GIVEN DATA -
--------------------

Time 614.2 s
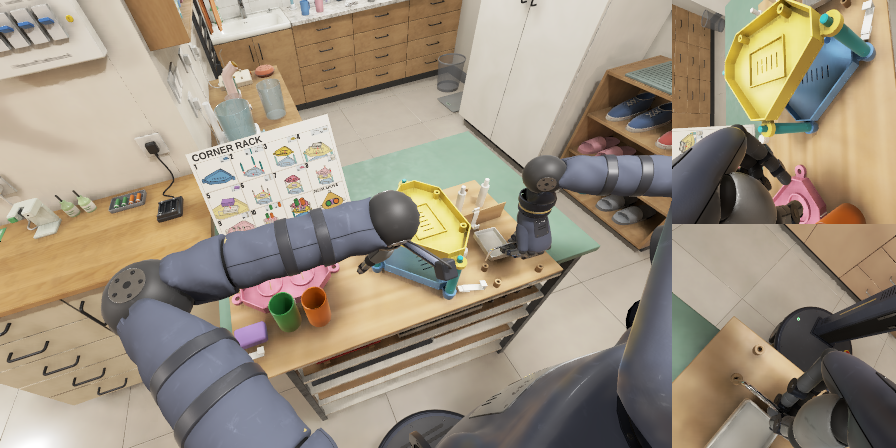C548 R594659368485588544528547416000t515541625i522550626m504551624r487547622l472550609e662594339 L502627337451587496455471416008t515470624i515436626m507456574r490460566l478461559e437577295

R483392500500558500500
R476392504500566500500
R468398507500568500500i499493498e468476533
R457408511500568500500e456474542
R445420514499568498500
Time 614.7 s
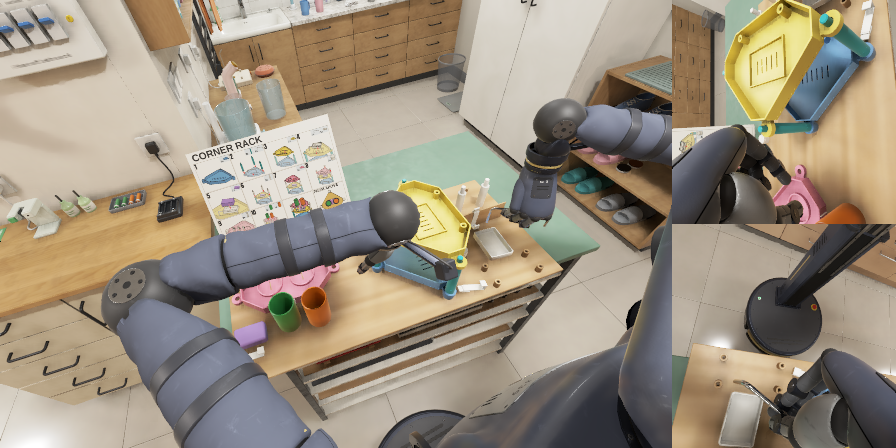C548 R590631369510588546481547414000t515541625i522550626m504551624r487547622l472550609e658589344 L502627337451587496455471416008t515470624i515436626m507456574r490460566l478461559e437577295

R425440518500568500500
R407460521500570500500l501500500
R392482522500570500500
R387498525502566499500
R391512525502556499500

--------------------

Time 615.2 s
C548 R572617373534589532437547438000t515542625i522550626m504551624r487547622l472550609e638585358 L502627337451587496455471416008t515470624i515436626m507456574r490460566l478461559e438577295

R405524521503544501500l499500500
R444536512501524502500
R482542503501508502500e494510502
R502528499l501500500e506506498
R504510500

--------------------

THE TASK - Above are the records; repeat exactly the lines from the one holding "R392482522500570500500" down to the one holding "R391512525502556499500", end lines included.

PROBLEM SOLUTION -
R392482522500570500500
R387498525502566499500
R391512525502556499500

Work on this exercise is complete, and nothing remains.